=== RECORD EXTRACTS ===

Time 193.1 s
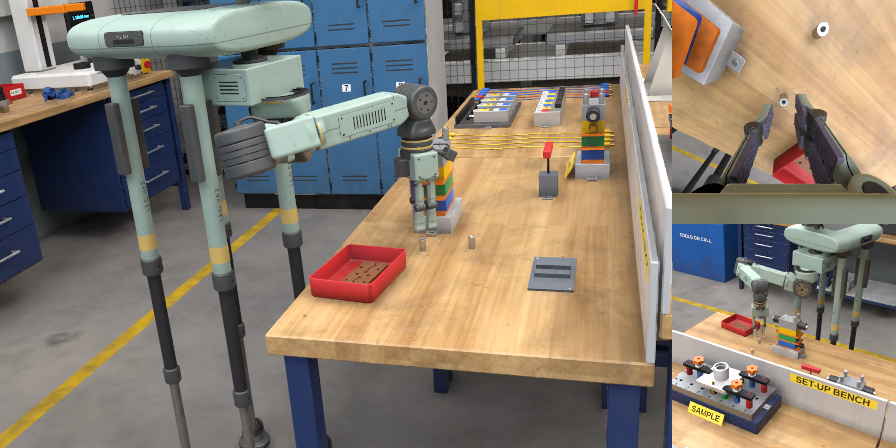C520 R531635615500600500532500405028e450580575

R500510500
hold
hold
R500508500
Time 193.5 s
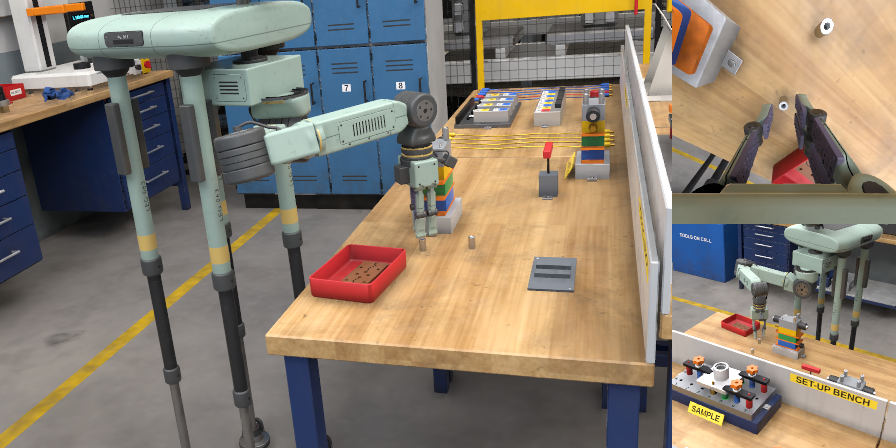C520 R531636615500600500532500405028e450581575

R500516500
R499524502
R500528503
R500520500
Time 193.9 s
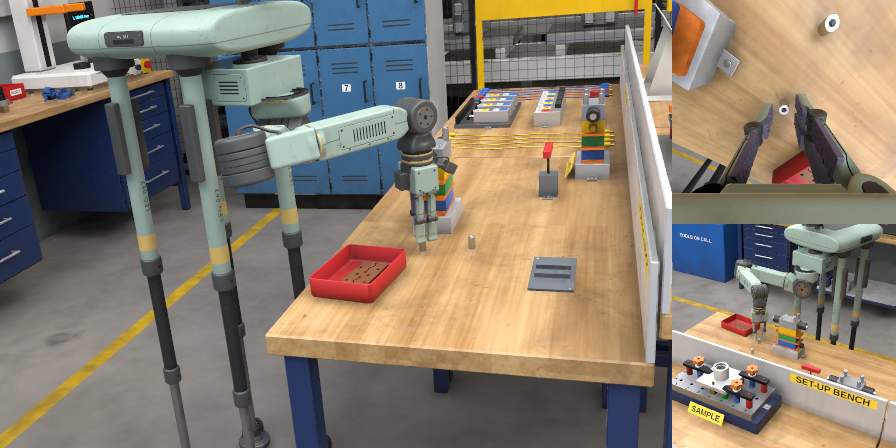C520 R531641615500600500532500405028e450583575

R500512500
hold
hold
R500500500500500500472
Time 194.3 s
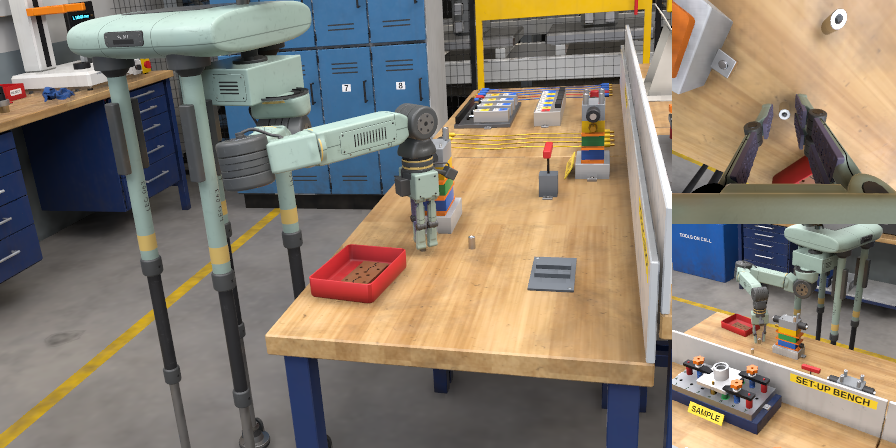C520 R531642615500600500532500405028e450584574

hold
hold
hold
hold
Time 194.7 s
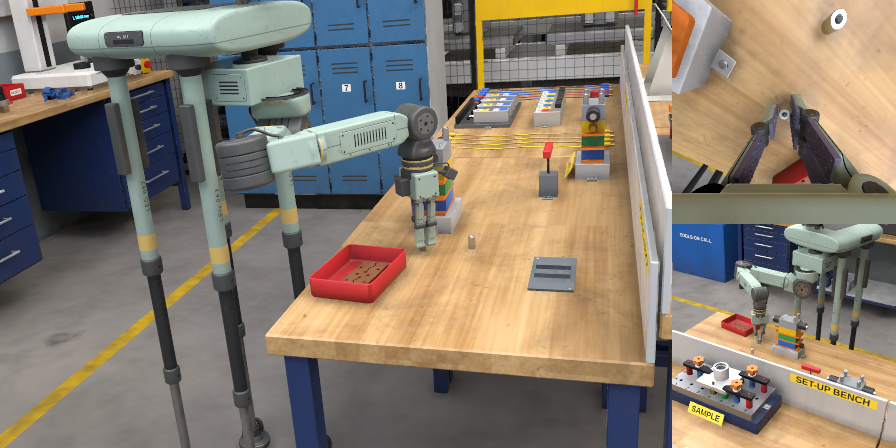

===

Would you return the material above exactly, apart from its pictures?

Time 193.1 s
C520 R531635615500600500532500405028e450580575

R500510500
hold
hold
R500508500
Time 193.5 s
C520 R531636615500600500532500405028e450581575

R500516500
R499524502
R500528503
R500520500
Time 193.9 s
C520 R531641615500600500532500405028e450583575

R500512500
hold
hold
R500500500500500500472
Time 194.3 s
C520 R531642615500600500532500405028e450584574

hold
hold
hold
hold
Time 194.7 s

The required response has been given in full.